Desde hace varios años, en la parroquia de Álora se termina el año con la celebración de una Eucaristía en recuerdo de la muerte de Laura Aguirre, que acabó su vida terrena, precisamente, el último día del año 1986.

Ese acontecimiento supuso una gran conmoción en Álora y, al día siguiente, su entierro y funeral, presidido por el obispo D. Ramón Buxarráis, fue una enorme manifestación popular de cariño y respeto. 

Justamente 36 años antes, en el último día del Año Santo de 1950, comenzó su labor en Álora con tres niñas y su fiel colaboradora Ángeles Medina, en un pobre local, frente a la iglesia parroquial, donde no tenía casi nada, pero donde no faltaba una firme confianza en la providencia y la certeza de que emprendía un camino que iba a ser su definitiva vocación. 

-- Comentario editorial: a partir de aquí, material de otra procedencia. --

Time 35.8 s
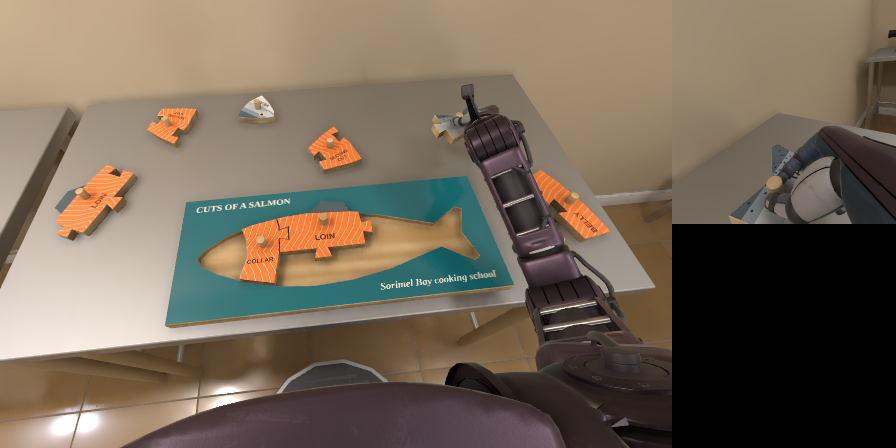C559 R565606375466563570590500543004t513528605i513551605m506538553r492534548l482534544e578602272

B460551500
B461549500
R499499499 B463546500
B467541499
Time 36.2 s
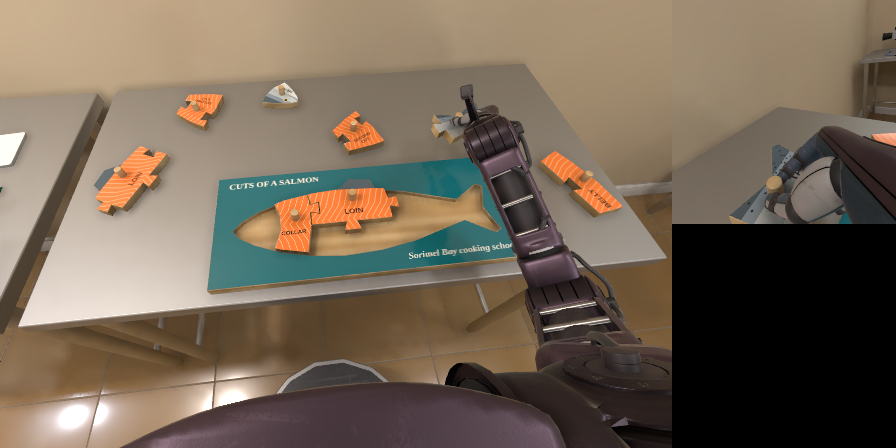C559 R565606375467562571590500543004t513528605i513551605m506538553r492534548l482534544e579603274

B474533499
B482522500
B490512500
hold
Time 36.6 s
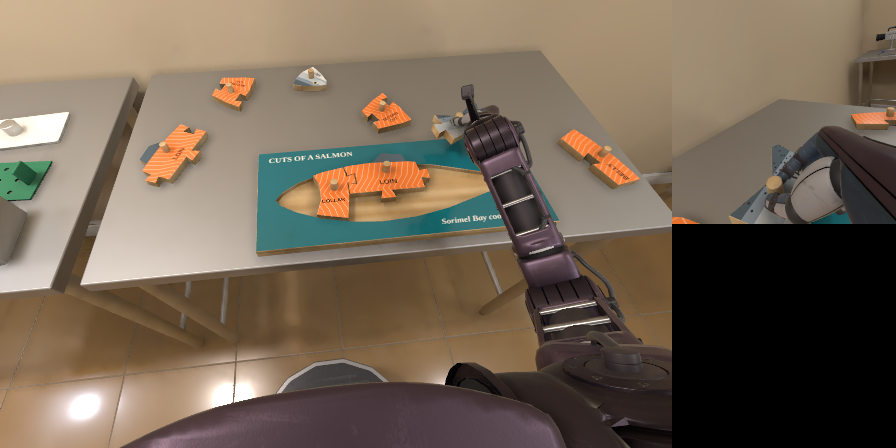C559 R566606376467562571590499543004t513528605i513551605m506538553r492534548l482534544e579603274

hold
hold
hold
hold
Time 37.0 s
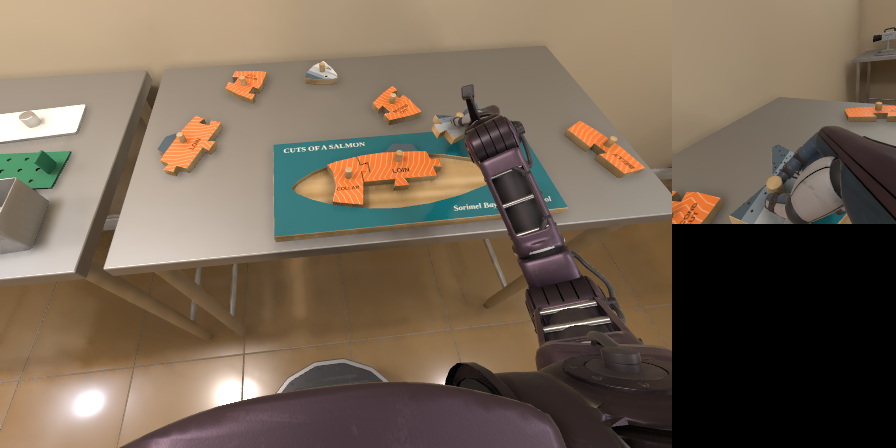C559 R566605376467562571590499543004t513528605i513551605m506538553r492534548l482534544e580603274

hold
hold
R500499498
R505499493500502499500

Puede decirse que su muerte fue coherente con su vida. Estuvo ese día con sus niñas, ayudando en el comedor. Durante la comida se sintió indispuesta. Llamaron al médico y poco tiempo después había fallecido.  

Todos los que vieron su cuerpo sin vida coincidieron en que transmitía una extraña sensación de paz y serenidad. Tenemos el testimonio del D. Diego Núñez García, que era el médico que la atendió en aquellos últimos momentos. El doctor Núñez, que además tenía amistad con la Sierva de Dios, era consciente de que aquella vida estaba acabando. «No se me pasaron por alto -decía- dos sensaciones que siempre me acompañaron en mi relación con Laura: una, que la habitación destilaba la humildad que siempre había acompañado a Laura en su vida; y otra, que el semblante de la Señorita Laura era de profunda paz, pues estaba como dormida, sin sufrimiento, y se marchaba en paz». 

Aunque sólo el Señor conoce totalmente la intimidad de cada alma, suponemos que a la Sierva de Dios este trance la encontró preparada para partir en paz y con el equipaje preparado para el último viaje. Un equipaje repleto con una vida de renuncias, caridad, profunda espiritualidad y -siempre lo repetimos- inagotable confianza en la Divina Providencia. 

Atrás quedaban 85 años de una vida plena, que dejó detrás de un puñado de semillas que hoy siguen germinando y produciendo frutos.